BREAKING: Constitutional Carry and Restrictive Concealed Carry in Schools Both Pass House

Today was a gun bill day of sorts for the North Dakota House. The two most prominent bills were HB 1169 (Constitutional Carry) and HB 1310 (Concealed Carry in Schools)– both of which came out of committee last week with Do Pass recommendations.

Constitutional Carry had little floor debate with only Rep. Greg Westlind (R – District 15) standing to urge a no vote on the bill. Westlind described himself as a Class 2 Concealed Carry Permit holder and expressed his view that carrying a concealed weapon was a "privilege". His comments were not very Republican at all and certainly weren’t based on a sound constitutional footing.

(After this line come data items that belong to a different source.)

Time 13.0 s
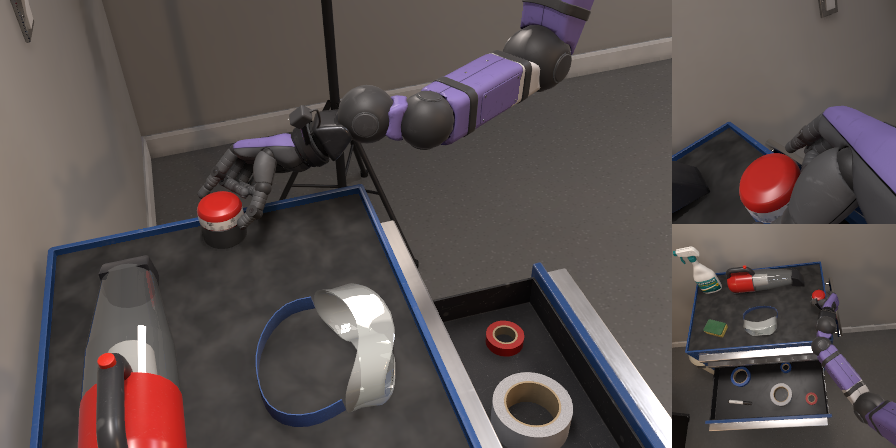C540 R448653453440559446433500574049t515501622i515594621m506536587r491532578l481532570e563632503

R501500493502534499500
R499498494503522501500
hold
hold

In the end, the overwhelming majority saw through Westlind’s illogical arguments and voted in favor of the Constitutional Carry bill 83-9. The bill will now go to the Senate for consideration. Should it pass there and be signed into law by Governor Burgum, it will allow any North Dakota resident 21 years old and older to carry concealed without a permit– provided they are not otherwise prohibited by law from doing so.

Concealed Carry in Schools had no floor debate. Don’t let the name it has come to be known by fool you. It’s not exactly as wonderful as it sounds, nor as simple as originally intended. Rep. Pat Heinert (R – District 32) carried the bill to the floor and explained in detail the regulatory intricacies of the bill.

The list of regulations is too long for the purposes of this article, but aside from the extensive application process to the Department of Public Instruction, the requirements for an individual to be able to be permitted to carry in a school are exhausting. So exhausting that it may turn out that not a single school in the state takes advantage of the bill if it does become law. Which the skeptic in me says is possibly the reason for all the regulatory hoops. Regardless, the bill will move on to the Senate with a 73-19 vote.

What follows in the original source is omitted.